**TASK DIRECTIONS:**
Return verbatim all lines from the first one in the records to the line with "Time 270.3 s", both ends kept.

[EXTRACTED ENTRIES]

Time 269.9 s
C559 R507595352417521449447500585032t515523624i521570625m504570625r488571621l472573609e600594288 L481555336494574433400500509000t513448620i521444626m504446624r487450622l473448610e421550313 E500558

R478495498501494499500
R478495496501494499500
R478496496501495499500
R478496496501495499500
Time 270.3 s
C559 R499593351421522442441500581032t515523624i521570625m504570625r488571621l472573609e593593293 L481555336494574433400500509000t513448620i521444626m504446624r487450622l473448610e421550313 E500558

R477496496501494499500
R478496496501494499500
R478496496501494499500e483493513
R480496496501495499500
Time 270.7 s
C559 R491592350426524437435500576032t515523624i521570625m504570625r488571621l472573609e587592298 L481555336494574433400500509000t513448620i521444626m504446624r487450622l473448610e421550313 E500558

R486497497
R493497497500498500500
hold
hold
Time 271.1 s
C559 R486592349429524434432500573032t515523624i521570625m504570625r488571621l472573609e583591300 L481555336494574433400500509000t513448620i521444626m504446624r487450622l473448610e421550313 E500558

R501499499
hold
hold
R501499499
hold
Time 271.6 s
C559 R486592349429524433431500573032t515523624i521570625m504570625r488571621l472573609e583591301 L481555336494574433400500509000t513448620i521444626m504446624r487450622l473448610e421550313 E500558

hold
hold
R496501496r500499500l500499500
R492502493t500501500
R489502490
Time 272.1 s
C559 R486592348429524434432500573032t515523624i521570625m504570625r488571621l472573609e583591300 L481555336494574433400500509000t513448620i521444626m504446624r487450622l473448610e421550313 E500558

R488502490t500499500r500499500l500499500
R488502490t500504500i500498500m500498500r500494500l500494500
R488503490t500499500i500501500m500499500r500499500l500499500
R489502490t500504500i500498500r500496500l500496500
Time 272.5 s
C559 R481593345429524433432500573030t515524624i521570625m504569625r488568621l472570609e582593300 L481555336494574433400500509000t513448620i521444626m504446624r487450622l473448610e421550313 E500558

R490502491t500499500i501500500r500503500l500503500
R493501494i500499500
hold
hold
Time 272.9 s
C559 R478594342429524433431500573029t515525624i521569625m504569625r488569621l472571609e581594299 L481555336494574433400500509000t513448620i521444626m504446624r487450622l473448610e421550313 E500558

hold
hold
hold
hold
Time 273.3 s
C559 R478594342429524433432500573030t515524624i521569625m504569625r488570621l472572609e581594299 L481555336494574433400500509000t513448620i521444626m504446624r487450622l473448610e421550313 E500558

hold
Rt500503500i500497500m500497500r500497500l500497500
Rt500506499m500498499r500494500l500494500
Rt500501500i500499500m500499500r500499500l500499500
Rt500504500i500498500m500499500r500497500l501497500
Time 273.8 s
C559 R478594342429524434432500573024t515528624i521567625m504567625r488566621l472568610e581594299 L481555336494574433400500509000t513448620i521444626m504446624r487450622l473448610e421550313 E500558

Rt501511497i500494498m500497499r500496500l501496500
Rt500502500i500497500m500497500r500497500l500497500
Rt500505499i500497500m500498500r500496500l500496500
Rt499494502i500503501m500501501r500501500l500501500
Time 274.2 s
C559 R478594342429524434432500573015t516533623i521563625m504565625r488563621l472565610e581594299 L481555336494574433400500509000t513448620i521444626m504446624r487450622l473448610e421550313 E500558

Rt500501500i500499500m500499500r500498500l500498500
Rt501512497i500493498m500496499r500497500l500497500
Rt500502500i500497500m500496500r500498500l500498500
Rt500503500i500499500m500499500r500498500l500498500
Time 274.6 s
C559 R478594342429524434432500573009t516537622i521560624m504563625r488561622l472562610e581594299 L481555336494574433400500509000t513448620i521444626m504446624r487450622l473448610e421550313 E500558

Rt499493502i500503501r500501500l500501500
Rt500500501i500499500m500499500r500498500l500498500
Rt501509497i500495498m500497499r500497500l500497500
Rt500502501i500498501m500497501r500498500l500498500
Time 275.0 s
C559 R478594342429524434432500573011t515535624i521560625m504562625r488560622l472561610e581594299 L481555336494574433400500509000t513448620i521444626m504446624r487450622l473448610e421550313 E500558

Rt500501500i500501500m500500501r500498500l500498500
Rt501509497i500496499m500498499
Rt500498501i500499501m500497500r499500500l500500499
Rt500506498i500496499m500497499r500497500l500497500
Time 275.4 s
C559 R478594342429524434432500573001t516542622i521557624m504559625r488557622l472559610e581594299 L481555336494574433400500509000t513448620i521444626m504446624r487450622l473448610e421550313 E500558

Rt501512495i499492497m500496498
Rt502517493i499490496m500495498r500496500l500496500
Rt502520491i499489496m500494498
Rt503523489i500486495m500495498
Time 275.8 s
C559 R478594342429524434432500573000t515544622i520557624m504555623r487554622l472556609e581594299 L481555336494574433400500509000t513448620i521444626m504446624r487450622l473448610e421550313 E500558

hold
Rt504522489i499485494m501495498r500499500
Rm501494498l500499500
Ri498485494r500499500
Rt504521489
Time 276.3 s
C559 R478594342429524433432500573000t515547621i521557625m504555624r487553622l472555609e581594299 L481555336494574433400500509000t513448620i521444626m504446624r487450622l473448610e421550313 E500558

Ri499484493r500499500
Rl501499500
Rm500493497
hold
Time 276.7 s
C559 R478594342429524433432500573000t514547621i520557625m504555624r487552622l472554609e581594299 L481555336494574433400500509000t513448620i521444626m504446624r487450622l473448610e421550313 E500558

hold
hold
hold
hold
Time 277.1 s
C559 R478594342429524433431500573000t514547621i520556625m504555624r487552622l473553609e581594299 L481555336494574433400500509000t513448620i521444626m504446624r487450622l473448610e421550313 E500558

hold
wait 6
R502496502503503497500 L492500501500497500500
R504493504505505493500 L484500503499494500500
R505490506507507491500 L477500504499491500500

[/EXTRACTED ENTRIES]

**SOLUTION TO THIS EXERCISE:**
Time 269.9 s
C559 R507595352417521449447500585032t515523624i521570625m504570625r488571621l472573609e600594288 L481555336494574433400500509000t513448620i521444626m504446624r487450622l473448610e421550313 E500558

R478495498501494499500
R478495496501494499500
R478496496501495499500
R478496496501495499500
Time 270.3 s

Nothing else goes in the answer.